Covering Scientific & Technical AI | Friday, February 7, 2025

BT Aims for Net Positive Impact 

It's not enough to just limit the harm on the environment, we need to have a net positive impact. This is the message behind BT's Net Good program. 

The population is growing. By 2025, there will be an additional billion inhabitants on this planet, and every day we are burning through more resources than the earth can support. It's not enough to just limit the harm on the environment, we need to have a net positive impact. This is the message behind BT's Net Good program, which seeks to help customers reduce carbon emissions by at least three times the end-to-end carbon impact of BT's business by 2020.

BT (aka British Telecom) has since 1997 cut its carbon emissions output by 80 percent, but the company is not content to rest on its green laurels. Now the telecom giant wants to help its customers reduce their carbon footprint by using BT's products and services to, for example, replace physical travel with virtual methods of communication.

In a company video, BT's Net Good Program Director Kevin Moss explains that scarcity of resources is a very real threat. The food we eat, the water we drink and wash with, and the precious metals and fossil fuels that create and power our IT infrastructure — many of these resources are finite. A growing population and increasing global wage put an even greater demand on these resources. Moss offers the startling statistic that humans are using up the earth's resources 1.5 times faster than nature can replace them.

Moss argues that it's not enough to just limit the negative effects, we must do more good. Since carbon emissions are the single biggest environmental problem, BT has set a goal to reverse this trend. It's called 3 to 1.
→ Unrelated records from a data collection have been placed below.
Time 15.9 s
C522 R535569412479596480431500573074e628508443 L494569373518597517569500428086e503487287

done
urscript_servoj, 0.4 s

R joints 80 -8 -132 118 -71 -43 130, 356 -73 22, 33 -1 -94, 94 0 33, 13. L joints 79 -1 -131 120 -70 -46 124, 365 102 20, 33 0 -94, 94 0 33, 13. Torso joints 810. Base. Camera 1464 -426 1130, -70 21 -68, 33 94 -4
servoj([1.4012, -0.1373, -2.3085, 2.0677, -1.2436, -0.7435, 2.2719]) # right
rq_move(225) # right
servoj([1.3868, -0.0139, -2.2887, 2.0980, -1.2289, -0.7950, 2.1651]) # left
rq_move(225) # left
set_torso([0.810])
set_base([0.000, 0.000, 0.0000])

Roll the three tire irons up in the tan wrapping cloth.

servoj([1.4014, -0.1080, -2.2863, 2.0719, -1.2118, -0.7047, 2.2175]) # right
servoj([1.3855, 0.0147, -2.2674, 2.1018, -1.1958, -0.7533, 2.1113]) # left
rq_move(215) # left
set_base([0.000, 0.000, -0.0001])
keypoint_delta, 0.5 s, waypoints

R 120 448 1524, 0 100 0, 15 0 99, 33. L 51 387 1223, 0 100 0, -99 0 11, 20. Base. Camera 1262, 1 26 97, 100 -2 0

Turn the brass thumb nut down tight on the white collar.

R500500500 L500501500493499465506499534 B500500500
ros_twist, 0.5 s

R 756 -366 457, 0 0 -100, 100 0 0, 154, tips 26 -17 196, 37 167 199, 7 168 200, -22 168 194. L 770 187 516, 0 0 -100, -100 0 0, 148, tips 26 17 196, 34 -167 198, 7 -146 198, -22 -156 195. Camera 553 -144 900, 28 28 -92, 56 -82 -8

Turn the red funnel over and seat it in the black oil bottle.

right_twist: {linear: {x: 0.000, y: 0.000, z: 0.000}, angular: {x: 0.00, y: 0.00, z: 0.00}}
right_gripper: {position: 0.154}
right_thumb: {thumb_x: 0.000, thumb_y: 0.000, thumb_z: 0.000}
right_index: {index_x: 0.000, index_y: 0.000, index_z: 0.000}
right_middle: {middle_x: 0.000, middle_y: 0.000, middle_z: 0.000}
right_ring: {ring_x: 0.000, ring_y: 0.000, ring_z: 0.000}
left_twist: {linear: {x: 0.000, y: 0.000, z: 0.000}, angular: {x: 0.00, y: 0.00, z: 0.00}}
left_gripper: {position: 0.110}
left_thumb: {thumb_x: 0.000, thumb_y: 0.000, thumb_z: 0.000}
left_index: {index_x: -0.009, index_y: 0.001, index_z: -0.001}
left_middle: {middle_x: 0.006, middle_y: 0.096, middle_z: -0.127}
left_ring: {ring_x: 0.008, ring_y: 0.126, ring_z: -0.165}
Moss explains: "Our total emissions are made up of carbon from our operations – from the fuel that's burned by our vans to the power used to run our network – carbon that our suppliers emit making things for us – anything from telephones to paper clips – and carbon from our products being used, like from the electricity that's used to power our phones. All of that makes up our total carbon emissions. But we know that our technology can help people and businesses to cut carbon by video conferencing rather than traveling and by better managing how buildings are run.

"So now, we want to use our technology to help our customers save at least three times the carbon that we as BT emit – that's our net good goal: 3 to 1. And we've set ourselves the deadline of 2020 to achieve it."

The BT framework was unveiled at an event in London on June 18 by BT's Chief Executive Ian Livingston. The carbon abatement methodology was vetted and endorsed by the Carbon Trust and Camanoe Associates, a consultancy founded by MIT researchers.